Severe shipping delays: 'We wouldn’t survive if we delivered at that rate,' says Mainfreight

Waves of pandemic demand have forced Mainfreight to store product in the aisles and find temporary warehouses to absorb the increase in stock. Photo: Supplied

Pushed by the demands of the pandemic, Mainfreight managing director Don Braid says the logistics company will spend $540 million on new infrastructure

If there’s one theme that has come to epitomise the impact Covid-19 has had on many businesses it’s seriously congested supply chains.

Around the world, car production lines have been halted by a lack of semiconductors, liquor distillers have run out of bottles and retailers have experienced difficulties restocking inventories.

Just ask Mainfreight managing director Don Braid who admits that times during the past 12 months were like being in the eye of a storm.

“Both internationally and also domestically, the volumes of freight would come at us in waves and we needed to quickly find extra capacity.
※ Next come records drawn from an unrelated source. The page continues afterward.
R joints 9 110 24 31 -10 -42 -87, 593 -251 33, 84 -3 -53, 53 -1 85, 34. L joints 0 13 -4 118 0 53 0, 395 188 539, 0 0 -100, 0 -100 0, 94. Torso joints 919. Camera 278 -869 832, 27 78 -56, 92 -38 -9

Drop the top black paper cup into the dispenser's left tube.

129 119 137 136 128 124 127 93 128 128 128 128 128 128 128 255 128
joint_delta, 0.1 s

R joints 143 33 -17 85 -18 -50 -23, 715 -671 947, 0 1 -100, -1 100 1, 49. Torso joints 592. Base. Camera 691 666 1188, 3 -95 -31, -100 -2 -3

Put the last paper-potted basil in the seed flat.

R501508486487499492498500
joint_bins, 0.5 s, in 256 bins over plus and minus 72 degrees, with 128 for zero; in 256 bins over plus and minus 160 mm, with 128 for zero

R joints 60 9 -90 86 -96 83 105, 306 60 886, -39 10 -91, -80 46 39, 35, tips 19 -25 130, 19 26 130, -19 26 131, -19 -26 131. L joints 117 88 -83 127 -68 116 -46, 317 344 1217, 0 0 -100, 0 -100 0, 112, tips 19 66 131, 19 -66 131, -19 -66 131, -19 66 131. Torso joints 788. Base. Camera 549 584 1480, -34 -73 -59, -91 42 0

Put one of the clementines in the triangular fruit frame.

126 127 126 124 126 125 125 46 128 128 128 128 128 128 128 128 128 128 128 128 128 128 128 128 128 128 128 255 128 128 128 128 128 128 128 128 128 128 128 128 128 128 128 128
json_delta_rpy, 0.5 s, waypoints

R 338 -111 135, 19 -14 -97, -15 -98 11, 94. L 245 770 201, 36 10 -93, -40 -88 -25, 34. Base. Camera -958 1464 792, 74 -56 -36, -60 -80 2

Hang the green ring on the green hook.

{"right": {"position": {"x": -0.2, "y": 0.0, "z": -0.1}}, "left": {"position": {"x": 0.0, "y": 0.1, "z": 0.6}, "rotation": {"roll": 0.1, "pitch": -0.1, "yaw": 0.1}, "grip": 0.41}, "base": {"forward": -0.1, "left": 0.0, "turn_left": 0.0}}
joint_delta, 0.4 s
Imported product would be delayed and then would suddenly arrive on your doorstep.”

Braid says what complicated matters was that businesses all faced the same situation at the same time.
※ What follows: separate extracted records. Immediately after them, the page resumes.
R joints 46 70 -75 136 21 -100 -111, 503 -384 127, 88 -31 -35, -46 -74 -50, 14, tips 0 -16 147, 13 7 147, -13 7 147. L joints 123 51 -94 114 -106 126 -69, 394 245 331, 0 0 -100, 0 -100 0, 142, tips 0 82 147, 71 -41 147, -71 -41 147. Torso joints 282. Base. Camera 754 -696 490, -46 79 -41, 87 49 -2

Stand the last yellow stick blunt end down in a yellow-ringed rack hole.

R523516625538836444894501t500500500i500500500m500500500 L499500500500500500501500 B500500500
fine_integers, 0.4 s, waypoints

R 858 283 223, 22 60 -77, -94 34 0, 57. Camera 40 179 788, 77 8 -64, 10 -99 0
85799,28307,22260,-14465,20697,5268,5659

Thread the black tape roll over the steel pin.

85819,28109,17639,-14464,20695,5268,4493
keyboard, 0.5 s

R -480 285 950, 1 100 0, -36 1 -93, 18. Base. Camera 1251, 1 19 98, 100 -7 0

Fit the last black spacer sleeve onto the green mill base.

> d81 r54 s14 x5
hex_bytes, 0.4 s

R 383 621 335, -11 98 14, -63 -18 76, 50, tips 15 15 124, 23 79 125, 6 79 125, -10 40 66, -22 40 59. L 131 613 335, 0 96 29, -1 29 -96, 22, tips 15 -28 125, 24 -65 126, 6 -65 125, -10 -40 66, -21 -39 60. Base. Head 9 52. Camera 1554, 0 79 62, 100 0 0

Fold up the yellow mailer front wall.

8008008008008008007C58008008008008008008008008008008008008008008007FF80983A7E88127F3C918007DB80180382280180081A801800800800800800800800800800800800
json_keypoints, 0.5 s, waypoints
“If they could get product manufactured and they could get space, then they ordered more than probably what they needed, particularly in the categories that we operate in: food, beverage, DIY, fast moving consumer goods, perishables and pharmaceuticals in order to secure inventories. Everyone was buying all at once.”

For decades, businesses have prioritised costs above all else when selecting suppliers, building factories and deciding how much stock to keep on hand.

“We were even forced to store product in the aisles at times and people had to go and find temporary warehouses to absorb the increase in stock that customers were bringing in.” – Don Braid, Mainfreight

This philosophy has often been dubbed “just in time” stock management because it emphasised keeping inventory to a minimum and using short-term, flexible delivery contracts that could respond quickly to changes in demand.

Since the onset of Covid-19 “just in time” has rapidly morphed into “just in case” where businesses keep higher levels of inventory in reserve to deal with increasingly lengthily delays when it comes to restocking, putting additional pressure on logistics companies like Mainfreight to find extra space, often at very short notice.

The result created severe strains at times for the country’s leading freight and logistics business.

Mainfreight managing director Don Braid says customers have sometimes borne the brunt of supply chain problems. Photo: Supplied

Frequently, Braid says Mainfreight’s warehouses were full to overflowing.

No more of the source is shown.